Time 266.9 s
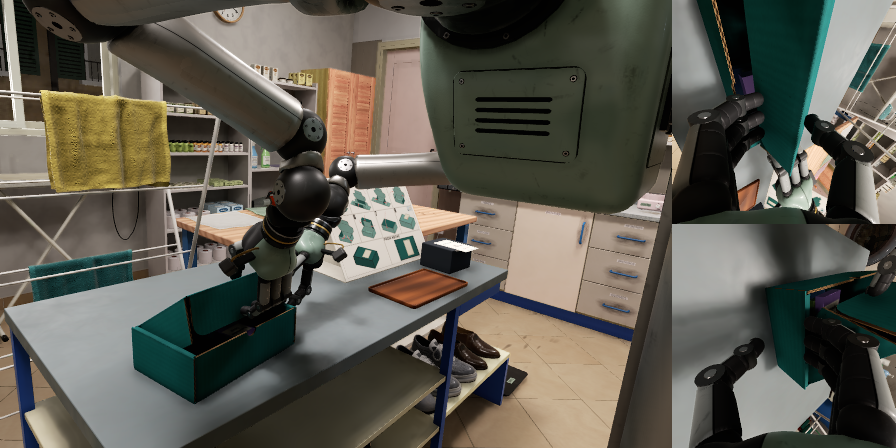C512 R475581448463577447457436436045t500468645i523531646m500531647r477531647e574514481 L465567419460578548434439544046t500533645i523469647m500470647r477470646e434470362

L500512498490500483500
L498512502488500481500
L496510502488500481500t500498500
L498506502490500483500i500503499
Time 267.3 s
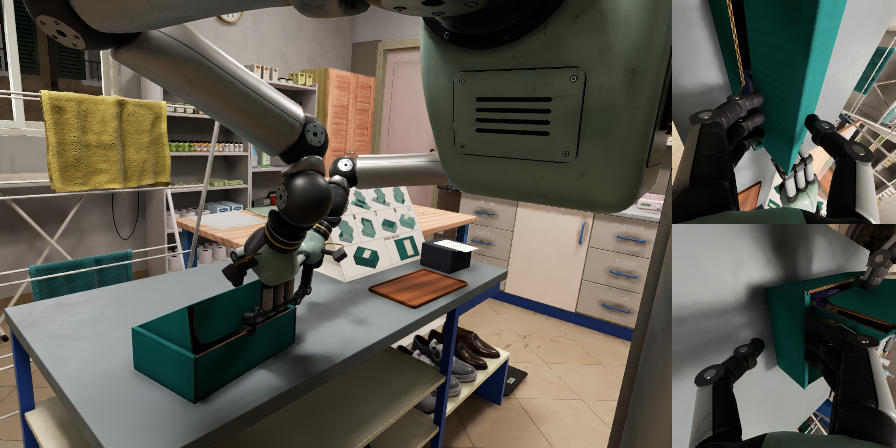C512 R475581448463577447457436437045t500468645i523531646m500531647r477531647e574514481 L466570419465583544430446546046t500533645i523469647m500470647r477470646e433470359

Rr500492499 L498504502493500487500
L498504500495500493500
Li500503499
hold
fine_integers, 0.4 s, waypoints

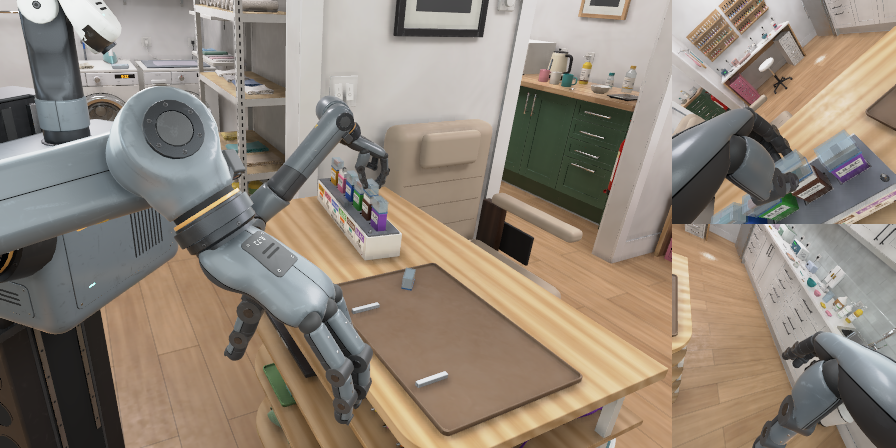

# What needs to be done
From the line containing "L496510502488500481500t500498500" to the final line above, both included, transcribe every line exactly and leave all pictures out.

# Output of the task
L496510502488500481500t500498500
L498506502490500483500i500503499
Time 267.3 s
C512 R475581448463577447457436437045t500468645i523531646m500531647r477531647e574514481 L466570419465583544430446546046t500533645i523469647m500470647r477470646e433470359

Rr500492499 L498504502493500487500
L498504500495500493500
Li500503499
hold
fine_integers, 0.4 s, waypoints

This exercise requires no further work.